As mentioned – Siri made the start – but interesting enough you see very few iPhone users using voice as their dominant input method. It is largely used as a search entry replacement – often in a social setting. Coupled with the prestige and coolness factor of Siri – the search results are often entertaining. Then came Google with Now – and that moved the yardstick quite a bit. In my unscientific and not representative samples I see Android users talking more to their phones for text input than iPhone users. .I even know a (in fairness dictation trained lawyer) that handles almost all smartphone input activity via voice.

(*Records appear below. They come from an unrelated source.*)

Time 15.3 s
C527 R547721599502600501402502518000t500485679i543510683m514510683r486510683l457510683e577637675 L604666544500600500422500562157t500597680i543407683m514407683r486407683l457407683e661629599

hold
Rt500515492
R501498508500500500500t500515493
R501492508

And now it’s Microsoft with Cortana. As almost a tradition, Microsoft is not early in the game – but a later follower – with that it has the chance to get things right and differentiated from existing products. Being able to interact with Cortana also via keyboard – not just voice – is definitively an improvement that takes into account that people expect answers not only on a spoken context – but also in settings when you cannot speak (e.g. when in a meeting). From the developer angle, opening up Cortana APIs for specific jargon, words and context is also a differentiating move. Moreover Cortana can take notes and make turn them into reminders. Through pure coincidence I had lunch with the PM team of Cortana at the build conference – and it was interesting to see and learn how well planned the differentiating features were put in place. Having Cortana pro-actively tell you e.g. the latest weather forecast because she noticed you always ask this around 7 AM… is just another example.
At the end of the day voice tools like Apple’s Siri, Google Now and Microsoft Cortana need to get voice recognition, context and then intent right.

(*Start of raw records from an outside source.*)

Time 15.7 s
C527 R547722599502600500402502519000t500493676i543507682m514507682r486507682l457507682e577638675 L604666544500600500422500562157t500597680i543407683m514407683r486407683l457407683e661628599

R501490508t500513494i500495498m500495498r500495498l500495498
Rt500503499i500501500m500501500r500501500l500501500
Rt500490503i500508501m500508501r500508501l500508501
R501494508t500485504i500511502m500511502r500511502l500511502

- Getting the voice side right is pretty much a table stake.
- A great search engine helps to get the context right – as Google has shown. And here Microsoft may have an advantage over Apple, but unlikely in comparison to Google. But having the largest email and calendaring platform with Office is a huge bonus on the other side.
- Getting the intent is largely depending on the context – and there smartphones capturing information on location, movement, applications are a very important help.
How Microsoft manages to create additional value and differentiation for Cortana beyond that– we will have to see.
At the end of the day voice recognition is all about getting the prediction of intent right. When it hits the sweet spot it is unbelievably cool. When it misses by a little, the results are – silly. And in order to increase prediction quality, voice recognition providers need to encroach into areas that are usually tucked under the cloth of privacy. Getting the mix right and not becoming creepy is the art to get right.
When will we know voice recognition has arrived? Well when we see no more QWERTY keyboards being sold. No keyboard accessory business. Cortana will be certainly a system that will fight the keyboards. Will we see the keyboards come back with a faster to type design – we will see. For now we certainly can say that we will use our voice chords more often than our fingertips.
----
P.S. Siri and Cortana are female, Google Now the voice is determined by user setup. Cortana was loaned from the Halo game – so she has a physical appearance. How Microsoft got that by concerns on stereotypes and gender thinking is something I am still pondering on.